With one arm around Pidgeot and the other around Pikachu, they kicked off into the thin atmosphere. The avalanche's rumbling trails had froze and settled, leaving the peak clear as day with Red waiting in the center. It was beautifully peaceful up here, Green had to admit, when the threat of death by ridiculously heavy fluff was dormant.
"Green." The pokeball belt and Pidgeot's ball were in Red's hands when they landed. The fact that he was able to communicate with his rival's own Pokemon well enough to do a quick rescue search nagged in the back of Green's mind. "Are you hurt?"
"Starved and a human icicle, but yeah, peachy." Green loosened his grip on Pikachu, who immediately jumped towards his Trainer's face with a relieved squeal. Green dismounted Pidgeot and held out his hand.
"I'm sorry-"
"Thanks for finding them. I don't want to know how, but thanks."
Red opened his mouth but quickly shut it and handed over the pokeballs when Green ground his teeth together in a frigid smile. Green's version of trying to be nice was a mixture of comical and painful-looking.
"So," Green said, once his belt was properly secured like it was supposed to be, "I think I've had my fill of this place for the next thousand years, so smell-"
"I think I have, too."
Three times in the past twenty four hours. Green dragged a dirty hand down his face. What did it take to let a guy finish his sentence around here?
"Wait, what?"
Pikachu patted Red's cheek, looking as lost as Green. Red scratched the back of his Pokemon's head comfortingly and closed his eyes. It was the same expression his friend used when he wanted to say something critical, so Green mustered all his effort to give his undivided attention.

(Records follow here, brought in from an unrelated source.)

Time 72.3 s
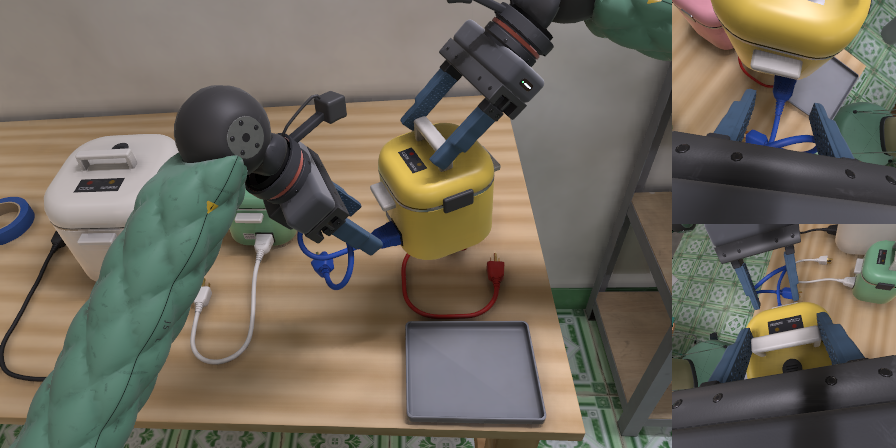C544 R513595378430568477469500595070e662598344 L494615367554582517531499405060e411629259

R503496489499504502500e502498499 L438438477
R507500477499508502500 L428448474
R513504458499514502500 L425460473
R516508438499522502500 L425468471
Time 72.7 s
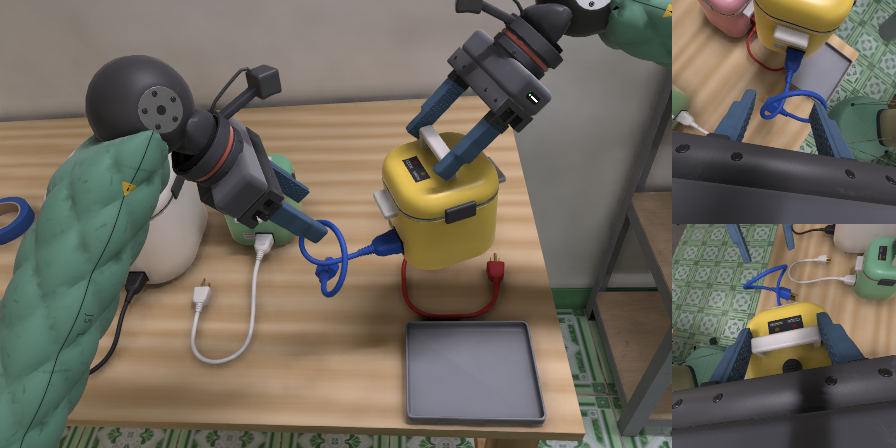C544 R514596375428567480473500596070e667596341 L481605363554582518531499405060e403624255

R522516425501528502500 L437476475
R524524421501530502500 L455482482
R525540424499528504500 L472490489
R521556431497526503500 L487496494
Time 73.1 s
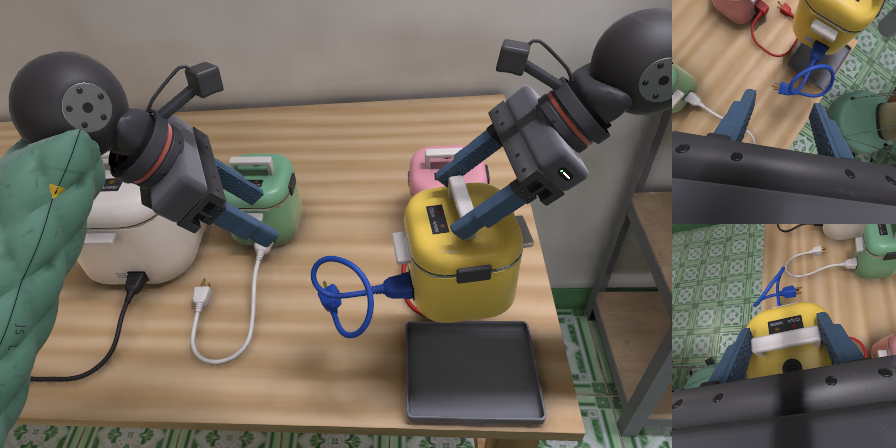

"Maybe it's time to go back," Red muttered.
"After - after I nearly died? That's what it took? You're so..." Green fell back into the snow with a heavy plop. Surely the entire world was laughing at his tragic life. "I'm so done. Just roll me off to the side and get it over with. And you're so not staying at my place."
A week later at his place, Green carefully laid a blanket over the sleeping Pikachu taking over half his couch, and silently placed a bowl of fresh berries on the coffee table.